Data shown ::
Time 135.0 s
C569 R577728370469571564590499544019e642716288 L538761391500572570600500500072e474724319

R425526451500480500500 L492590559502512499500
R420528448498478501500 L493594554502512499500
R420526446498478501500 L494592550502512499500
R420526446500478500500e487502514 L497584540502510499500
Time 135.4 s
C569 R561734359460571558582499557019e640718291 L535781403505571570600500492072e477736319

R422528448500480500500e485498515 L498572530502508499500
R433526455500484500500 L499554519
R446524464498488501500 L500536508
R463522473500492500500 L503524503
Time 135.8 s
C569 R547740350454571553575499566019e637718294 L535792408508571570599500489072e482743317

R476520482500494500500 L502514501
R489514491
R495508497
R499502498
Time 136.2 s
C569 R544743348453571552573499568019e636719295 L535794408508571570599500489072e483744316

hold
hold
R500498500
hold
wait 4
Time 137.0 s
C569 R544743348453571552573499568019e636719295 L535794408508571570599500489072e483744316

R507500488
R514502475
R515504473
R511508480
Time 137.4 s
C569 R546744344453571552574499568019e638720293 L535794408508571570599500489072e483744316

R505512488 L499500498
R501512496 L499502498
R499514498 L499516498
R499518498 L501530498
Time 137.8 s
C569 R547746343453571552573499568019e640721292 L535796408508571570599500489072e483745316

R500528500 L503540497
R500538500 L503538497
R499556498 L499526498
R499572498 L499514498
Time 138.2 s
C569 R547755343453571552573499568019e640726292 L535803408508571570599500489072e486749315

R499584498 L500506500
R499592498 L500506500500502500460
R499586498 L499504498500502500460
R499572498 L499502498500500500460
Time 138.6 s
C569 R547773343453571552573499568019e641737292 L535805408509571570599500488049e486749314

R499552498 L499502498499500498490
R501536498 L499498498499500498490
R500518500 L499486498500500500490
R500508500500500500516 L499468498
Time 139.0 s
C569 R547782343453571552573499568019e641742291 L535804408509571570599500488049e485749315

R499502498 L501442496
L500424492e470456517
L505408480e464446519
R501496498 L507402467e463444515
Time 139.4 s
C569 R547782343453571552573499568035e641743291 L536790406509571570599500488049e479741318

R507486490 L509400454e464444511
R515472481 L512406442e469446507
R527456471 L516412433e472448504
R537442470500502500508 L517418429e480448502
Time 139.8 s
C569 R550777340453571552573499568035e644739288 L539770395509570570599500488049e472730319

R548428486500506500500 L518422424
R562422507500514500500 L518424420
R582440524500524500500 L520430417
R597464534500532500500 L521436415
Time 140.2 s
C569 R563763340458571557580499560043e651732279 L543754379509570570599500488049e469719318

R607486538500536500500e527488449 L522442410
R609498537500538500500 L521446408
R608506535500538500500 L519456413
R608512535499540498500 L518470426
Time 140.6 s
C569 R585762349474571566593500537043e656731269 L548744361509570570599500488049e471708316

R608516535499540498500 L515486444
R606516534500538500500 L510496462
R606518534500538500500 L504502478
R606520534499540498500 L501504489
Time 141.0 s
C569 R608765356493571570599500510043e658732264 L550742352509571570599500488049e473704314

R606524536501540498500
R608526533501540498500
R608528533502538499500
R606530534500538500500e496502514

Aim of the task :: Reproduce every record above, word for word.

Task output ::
Time 135.0 s
C569 R577728370469571564590499544019e642716288 L538761391500572570600500500072e474724319

R425526451500480500500 L492590559502512499500
R420528448498478501500 L493594554502512499500
R420526446498478501500 L494592550502512499500
R420526446500478500500e487502514 L497584540502510499500
Time 135.4 s
C569 R561734359460571558582499557019e640718291 L535781403505571570600500492072e477736319

R422528448500480500500e485498515 L498572530502508499500
R433526455500484500500 L499554519
R446524464498488501500 L500536508
R463522473500492500500 L503524503
Time 135.8 s
C569 R547740350454571553575499566019e637718294 L535792408508571570599500489072e482743317

R476520482500494500500 L502514501
R489514491
R495508497
R499502498
Time 136.2 s
C569 R544743348453571552573499568019e636719295 L535794408508571570599500489072e483744316

hold
hold
R500498500
hold
wait 4
Time 137.0 s
C569 R544743348453571552573499568019e636719295 L535794408508571570599500489072e483744316

R507500488
R514502475
R515504473
R511508480
Time 137.4 s
C569 R546744344453571552574499568019e638720293 L535794408508571570599500489072e483744316

R505512488 L499500498
R501512496 L499502498
R499514498 L499516498
R499518498 L501530498
Time 137.8 s
C569 R547746343453571552573499568019e640721292 L535796408508571570599500489072e483745316

R500528500 L503540497
R500538500 L503538497
R499556498 L499526498
R499572498 L499514498
Time 138.2 s
C569 R547755343453571552573499568019e640726292 L535803408508571570599500489072e486749315

R499584498 L500506500
R499592498 L500506500500502500460
R499586498 L499504498500502500460
R499572498 L499502498500500500460
Time 138.6 s
C569 R547773343453571552573499568019e641737292 L535805408509571570599500488049e486749314

R499552498 L499502498499500498490
R501536498 L499498498499500498490
R500518500 L499486498500500500490
R500508500500500500516 L499468498
Time 139.0 s
C569 R547782343453571552573499568019e641742291 L535804408509571570599500488049e485749315

R499502498 L501442496
L500424492e470456517
L505408480e464446519
R501496498 L507402467e463444515
Time 139.4 s
C569 R547782343453571552573499568035e641743291 L536790406509571570599500488049e479741318

R507486490 L509400454e464444511
R515472481 L512406442e469446507
R527456471 L516412433e472448504
R537442470500502500508 L517418429e480448502
Time 139.8 s
C569 R550777340453571552573499568035e644739288 L539770395509570570599500488049e472730319

R548428486500506500500 L518422424
R562422507500514500500 L518424420
R582440524500524500500 L520430417
R597464534500532500500 L521436415
Time 140.2 s
C569 R563763340458571557580499560043e651732279 L543754379509570570599500488049e469719318

R607486538500536500500e527488449 L522442410
R609498537500538500500 L521446408
R608506535500538500500 L519456413
R608512535499540498500 L518470426
Time 140.6 s
C569 R585762349474571566593500537043e656731269 L548744361509570570599500488049e471708316

R608516535499540498500 L515486444
R606516534500538500500 L510496462
R606518534500538500500 L504502478
R606520534499540498500 L501504489
Time 141.0 s
C569 R608765356493571570599500510043e658732264 L550742352509571570599500488049e473704314

R606524536501540498500
R608526533501540498500
R608528533502538499500
R606530534500538500500e496502514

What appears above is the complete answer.